1/11/16

Dan Fox celebrates the art in artifice, the let’s pretend in pretentiousness, arriving at an eloquent, important understanding of how culture has always provided an escape from the dreariness of routine work and productive life


Dan Fox, Pretentiousness: Why it Matters, Fitzcarraldo Editions, 2016.


What is pretentiousness? Why do we despise it? And more controversially: why is it vital to a thriving culture? In this brilliant, passionate essay, Dan Fox argues that it has always been an essential mechanism of the arts, from the most wildly successful pop music and fashion through to the most recondite avenues of literature and the visual arts. Pretentiousness: Why it Matters unpacks the uses and abuses of the term, tracing its connections to theatre, politics and class. From method acting to vogueing balls in Harlem, from Brian Eno to normcore, Fox draws on a wide range of references in advocating critical imagination and open-mindedness over knee-jerk accusations of elitism or simple fear of the new and the different. Drawing on his own experiences growing up and working at the more radical edges of the arts, this book is a timely defence of pretentiousness as a necessity for innovation and diversity in our culture.

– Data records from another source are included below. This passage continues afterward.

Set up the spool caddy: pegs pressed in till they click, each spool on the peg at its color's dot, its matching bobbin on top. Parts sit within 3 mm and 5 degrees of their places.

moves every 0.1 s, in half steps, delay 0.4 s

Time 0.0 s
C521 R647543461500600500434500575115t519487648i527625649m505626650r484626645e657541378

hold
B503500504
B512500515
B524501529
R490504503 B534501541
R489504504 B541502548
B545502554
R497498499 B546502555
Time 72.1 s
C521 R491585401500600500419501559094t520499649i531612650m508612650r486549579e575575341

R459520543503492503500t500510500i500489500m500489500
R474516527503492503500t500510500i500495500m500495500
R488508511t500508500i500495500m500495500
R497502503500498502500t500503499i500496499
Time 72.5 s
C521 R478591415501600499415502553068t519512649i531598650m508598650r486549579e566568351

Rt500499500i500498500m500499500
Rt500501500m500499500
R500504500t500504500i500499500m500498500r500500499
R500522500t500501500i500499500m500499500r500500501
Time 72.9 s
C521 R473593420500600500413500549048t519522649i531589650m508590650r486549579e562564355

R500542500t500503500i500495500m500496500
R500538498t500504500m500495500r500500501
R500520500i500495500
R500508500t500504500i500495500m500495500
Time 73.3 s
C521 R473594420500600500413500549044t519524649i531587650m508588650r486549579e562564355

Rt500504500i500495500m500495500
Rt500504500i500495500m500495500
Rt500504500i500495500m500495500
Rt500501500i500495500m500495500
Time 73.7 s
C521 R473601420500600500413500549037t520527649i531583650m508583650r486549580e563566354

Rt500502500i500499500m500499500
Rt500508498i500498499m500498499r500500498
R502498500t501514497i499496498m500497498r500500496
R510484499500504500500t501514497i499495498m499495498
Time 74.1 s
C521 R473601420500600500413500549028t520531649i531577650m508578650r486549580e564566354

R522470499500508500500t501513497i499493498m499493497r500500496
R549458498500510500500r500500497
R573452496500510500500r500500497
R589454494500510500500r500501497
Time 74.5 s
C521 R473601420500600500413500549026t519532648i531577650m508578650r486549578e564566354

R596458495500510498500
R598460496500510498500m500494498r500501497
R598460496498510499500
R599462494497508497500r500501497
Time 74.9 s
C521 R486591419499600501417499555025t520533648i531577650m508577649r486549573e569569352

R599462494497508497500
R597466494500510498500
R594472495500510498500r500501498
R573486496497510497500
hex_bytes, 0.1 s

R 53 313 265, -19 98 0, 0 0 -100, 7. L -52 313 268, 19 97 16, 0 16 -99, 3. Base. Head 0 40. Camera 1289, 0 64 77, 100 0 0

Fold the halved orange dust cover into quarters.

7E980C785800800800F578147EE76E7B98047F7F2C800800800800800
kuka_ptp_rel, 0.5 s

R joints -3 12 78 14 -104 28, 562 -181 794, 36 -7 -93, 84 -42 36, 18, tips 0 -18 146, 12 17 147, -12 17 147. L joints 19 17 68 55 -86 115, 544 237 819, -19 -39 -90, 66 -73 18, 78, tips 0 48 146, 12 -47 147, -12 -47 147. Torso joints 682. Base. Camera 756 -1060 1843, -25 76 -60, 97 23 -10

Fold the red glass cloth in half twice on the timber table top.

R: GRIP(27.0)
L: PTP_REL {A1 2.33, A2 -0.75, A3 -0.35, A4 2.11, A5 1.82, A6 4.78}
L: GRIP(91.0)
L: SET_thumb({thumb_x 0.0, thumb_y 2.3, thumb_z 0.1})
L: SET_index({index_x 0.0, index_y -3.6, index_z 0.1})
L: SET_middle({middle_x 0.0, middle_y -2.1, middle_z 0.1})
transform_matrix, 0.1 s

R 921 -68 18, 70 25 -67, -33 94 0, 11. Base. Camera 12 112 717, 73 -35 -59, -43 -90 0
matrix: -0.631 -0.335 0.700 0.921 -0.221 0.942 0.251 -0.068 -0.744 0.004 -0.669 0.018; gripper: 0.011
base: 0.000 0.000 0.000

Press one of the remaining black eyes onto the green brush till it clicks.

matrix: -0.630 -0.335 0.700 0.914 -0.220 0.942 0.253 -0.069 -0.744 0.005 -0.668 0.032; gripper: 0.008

'Dan Fox makes a very good case for a re-evaluation of the word "pretentious". The desire to be more than we are shouldn't be belittled. Meticulously researched, persuasively argued – where would we be as a culture if no-one was prepared to risk coming across as pretentious? Absolument nowhere, darling – that's where.'— Jarvis Cocker


Pretentiousness: Why It Matters is more than a smartly counterintuitive encomium: it’s a lucid and impassioned defence of thinking, creating and, ultimately, living in a world increasingly dominated by the massed forces of social and intellectual conservatism. I totally loved the book.’— Tom McCarthy


‘Dan Fox’s book celebrates the art in artifice, the let’s pretend in pretentiousness, arriving at an eloquent, important understanding of how culture has always provided an escape from the dreariness of routine work and productive life. Exhaustively researched and passionately written, recognizing those who audaciously “pretend” to beauty beyond their present means, Pretentiousness is a deeply optimistic and affirming book.'— Chris Kraus


‘In tackling so directly a term – “pretentiousness” – that has been thrown around too lightly for too long, Dan Fox has opened a fascinating, illuminating and barely glimpsed before perspective onto both culture and criticism. With clarity and persuasive argument he proves from an etymological basis that pretentiousness can be both good and bad – necessary even to cultural and artistic good health. This insightful book should be read like a contemporary reprise of an eighteenth-century essay on critical manners, for it shares with such texts the winning combination of wit, good sense and intellectual rigour.’— Michael Bracewell


‘Epoch-making, epic, historic, unforgettable, triumphant, age-old, inevitable, inexorable, and veritable. Pretentiousness will never look the same.’— Elif Batuman




Dan Fox is a writer, musician, and co-editor of frieze magazine, Europe’s foremost magazine of art and culture. He is based in New York.